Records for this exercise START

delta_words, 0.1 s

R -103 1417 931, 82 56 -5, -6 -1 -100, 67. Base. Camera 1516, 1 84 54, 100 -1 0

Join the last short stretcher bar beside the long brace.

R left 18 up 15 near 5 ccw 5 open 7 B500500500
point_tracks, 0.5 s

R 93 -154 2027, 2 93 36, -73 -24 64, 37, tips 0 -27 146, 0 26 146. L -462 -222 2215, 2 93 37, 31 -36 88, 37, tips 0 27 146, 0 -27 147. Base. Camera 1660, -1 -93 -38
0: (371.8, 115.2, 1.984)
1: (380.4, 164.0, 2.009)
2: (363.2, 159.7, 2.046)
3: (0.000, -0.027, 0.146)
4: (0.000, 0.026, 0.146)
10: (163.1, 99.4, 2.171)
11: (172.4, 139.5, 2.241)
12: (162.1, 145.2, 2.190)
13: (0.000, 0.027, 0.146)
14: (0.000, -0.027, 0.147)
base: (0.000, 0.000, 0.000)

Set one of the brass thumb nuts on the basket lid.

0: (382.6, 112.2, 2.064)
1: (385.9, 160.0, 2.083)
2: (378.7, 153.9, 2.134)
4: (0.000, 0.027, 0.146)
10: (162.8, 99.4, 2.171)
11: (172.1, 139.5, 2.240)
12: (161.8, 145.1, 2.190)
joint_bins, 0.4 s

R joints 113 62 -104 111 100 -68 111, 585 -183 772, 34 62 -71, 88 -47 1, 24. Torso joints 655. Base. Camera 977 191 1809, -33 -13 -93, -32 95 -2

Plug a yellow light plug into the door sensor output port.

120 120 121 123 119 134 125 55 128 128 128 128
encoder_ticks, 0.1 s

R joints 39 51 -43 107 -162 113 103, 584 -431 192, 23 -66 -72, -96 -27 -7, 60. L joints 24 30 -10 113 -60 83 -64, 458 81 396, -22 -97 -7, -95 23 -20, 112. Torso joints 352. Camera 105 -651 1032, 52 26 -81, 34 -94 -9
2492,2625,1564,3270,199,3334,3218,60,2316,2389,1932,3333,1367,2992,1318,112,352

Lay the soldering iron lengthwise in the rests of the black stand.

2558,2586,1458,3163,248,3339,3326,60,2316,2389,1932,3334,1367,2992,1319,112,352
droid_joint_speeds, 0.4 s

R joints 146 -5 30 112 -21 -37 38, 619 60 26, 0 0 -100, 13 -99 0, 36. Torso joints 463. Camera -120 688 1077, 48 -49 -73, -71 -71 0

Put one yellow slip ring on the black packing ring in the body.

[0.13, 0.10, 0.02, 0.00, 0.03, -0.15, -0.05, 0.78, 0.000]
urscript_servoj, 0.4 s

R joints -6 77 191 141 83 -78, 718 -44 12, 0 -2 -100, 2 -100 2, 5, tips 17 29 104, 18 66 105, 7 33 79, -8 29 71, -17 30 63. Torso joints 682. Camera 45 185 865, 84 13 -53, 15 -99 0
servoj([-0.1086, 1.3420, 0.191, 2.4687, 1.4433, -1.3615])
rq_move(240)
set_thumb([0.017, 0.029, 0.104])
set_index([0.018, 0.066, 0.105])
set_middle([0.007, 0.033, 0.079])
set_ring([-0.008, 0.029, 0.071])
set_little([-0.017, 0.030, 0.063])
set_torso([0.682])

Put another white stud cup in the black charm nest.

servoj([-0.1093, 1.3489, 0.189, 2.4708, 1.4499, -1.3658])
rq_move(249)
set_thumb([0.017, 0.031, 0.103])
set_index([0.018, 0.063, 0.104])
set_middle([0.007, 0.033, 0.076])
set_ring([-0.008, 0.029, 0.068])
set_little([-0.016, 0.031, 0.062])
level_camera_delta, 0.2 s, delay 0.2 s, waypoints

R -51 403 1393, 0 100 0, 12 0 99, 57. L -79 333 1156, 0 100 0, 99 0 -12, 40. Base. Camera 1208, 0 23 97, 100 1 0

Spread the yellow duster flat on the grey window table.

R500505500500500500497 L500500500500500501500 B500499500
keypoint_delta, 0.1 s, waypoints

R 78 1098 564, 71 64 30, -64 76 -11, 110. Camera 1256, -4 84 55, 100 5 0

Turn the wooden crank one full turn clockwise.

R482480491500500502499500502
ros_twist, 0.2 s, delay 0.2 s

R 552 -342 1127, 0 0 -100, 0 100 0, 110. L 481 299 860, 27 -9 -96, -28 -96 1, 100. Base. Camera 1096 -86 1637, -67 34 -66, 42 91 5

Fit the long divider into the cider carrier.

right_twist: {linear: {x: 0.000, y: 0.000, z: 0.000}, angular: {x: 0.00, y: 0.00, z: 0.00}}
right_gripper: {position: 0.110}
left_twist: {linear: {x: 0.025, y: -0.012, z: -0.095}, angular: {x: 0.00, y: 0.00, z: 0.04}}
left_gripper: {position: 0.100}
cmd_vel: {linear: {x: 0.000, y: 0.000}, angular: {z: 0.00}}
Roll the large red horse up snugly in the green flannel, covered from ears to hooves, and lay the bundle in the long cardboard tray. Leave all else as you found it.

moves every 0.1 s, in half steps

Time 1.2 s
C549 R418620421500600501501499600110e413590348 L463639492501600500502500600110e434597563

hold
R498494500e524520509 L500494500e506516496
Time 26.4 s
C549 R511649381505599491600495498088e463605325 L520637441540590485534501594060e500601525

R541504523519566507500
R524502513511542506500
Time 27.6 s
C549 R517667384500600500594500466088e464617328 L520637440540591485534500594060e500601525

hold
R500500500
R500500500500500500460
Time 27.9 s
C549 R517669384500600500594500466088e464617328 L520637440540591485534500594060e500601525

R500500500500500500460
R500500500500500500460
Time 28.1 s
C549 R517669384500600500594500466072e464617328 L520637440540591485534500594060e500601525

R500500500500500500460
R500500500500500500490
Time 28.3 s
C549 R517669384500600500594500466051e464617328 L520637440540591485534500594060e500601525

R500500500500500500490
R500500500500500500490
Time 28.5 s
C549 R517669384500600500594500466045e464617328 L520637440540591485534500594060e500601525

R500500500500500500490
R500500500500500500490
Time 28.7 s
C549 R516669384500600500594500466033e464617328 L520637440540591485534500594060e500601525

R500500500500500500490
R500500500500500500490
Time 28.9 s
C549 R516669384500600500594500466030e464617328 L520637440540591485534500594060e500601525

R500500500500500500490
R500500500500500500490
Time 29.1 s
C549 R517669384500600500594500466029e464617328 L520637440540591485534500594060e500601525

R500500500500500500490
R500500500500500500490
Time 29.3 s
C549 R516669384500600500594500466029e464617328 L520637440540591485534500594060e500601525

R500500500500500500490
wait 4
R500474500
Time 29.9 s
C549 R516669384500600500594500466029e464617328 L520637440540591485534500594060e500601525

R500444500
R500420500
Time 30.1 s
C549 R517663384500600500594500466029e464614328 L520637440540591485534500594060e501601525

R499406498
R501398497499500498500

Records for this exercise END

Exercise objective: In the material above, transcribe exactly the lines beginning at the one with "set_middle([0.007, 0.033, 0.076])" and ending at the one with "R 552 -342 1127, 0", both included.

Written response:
set_middle([0.007, 0.033, 0.076])
set_ring([-0.008, 0.029, 0.068])
set_little([-0.016, 0.031, 0.062])
level_camera_delta, 0.2 s, delay 0.2 s, waypoints

R -51 403 1393, 0 100 0, 12 0 99, 57. L -79 333 1156, 0 100 0, 99 0 -12, 40. Base. Camera 1208, 0 23 97, 100 1 0

Spread the yellow duster flat on the grey window table.

R500505500500500500497 L500500500500500501500 B500499500
keypoint_delta, 0.1 s, waypoints

R 78 1098 564, 71 64 30, -64 76 -11, 110. Camera 1256, -4 84 55, 100 5 0

Turn the wooden crank one full turn clockwise.

R482480491500500502499500502
ros_twist, 0.2 s, delay 0.2 s

R 552 -342 1127, 0 0 -100, 0 100 0, 110. L 481 299 860, 27 -9 -96, -28 -96 1, 100. Base. Camera 1096 -86 1637, -67 34 -66, 42 91 5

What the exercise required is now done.